• Dogs



    Released by: Scorpion Releasing
    Released on: Mar. 11, 2014
    Director: Burt Brinckerhoff
    Cast: David McCallum, Linda Gray, Sandra McCabe, George Wyner
    Year: 1976
    Purchase at Amazon

    The Movie:

    Southwestern University in San Something, California is the host to some governmental experimentation, top secret mind you, thanks to the dean of the college being up the ass of the governor. Hippie-looking professor Harlan Thompson (David McCallum, The Man from U.N.C.L.E., and NCIS) takes an interest in some cattle mutilations, and realizes it isn’t wolves, coyotes, or space aliens killing and mutilating the cows. It seems the dogs in the town have all banded together into a pack, but have grown bored with burgers and want some human flesh. Thompson enlists the aid of fellow a professor at the college named Mike Fitzgerald, played by George Wyner, he of Hill Street Blues and Space Balls (and about a thousand other things).
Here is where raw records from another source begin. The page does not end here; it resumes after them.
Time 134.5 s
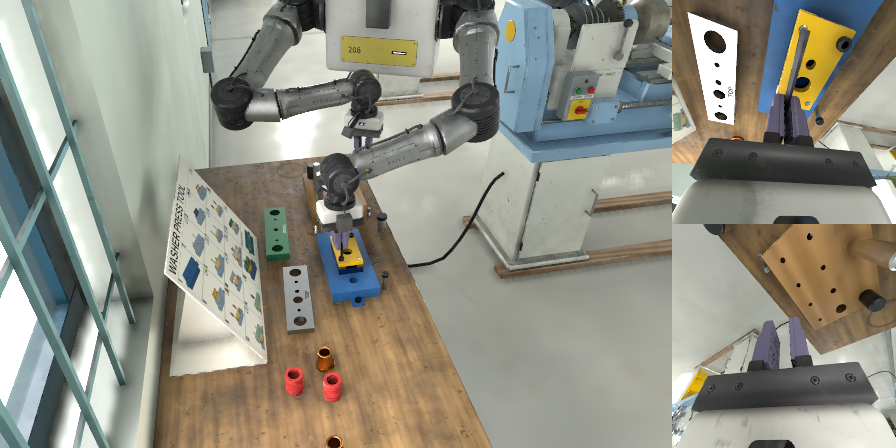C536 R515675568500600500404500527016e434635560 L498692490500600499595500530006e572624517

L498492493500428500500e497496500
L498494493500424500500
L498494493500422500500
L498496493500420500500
Fitzgerald isn’t as passionate as Thompson but once he’s convinced that the hippie is right, he fights the fight against the canine beasts.
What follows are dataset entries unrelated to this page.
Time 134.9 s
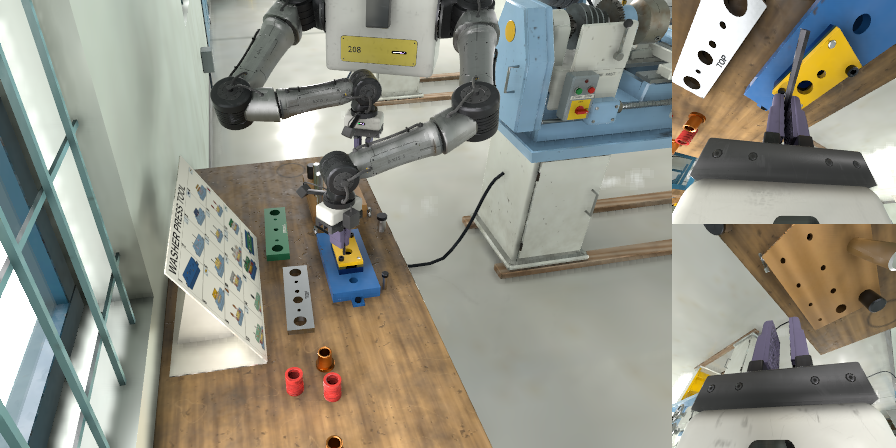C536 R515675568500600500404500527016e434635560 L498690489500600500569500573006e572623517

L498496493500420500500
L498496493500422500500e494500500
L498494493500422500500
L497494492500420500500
    This less-than-stellar entry into the genre of “nature gone wild” or “killer animals” (or whatever you want to label it) has all the same plot devices and formulaic story structure of many far superior movies of its kind, but it just fails completely at even coming close to being a contender. First of all it is tediously boring, and feels very much like a TV movie, probably due to the director being a successful TV director. Acting is ok, with McCallum pulling most of the movie, but it lacks at being convincing in many instances and may bring out some unintentional laughter.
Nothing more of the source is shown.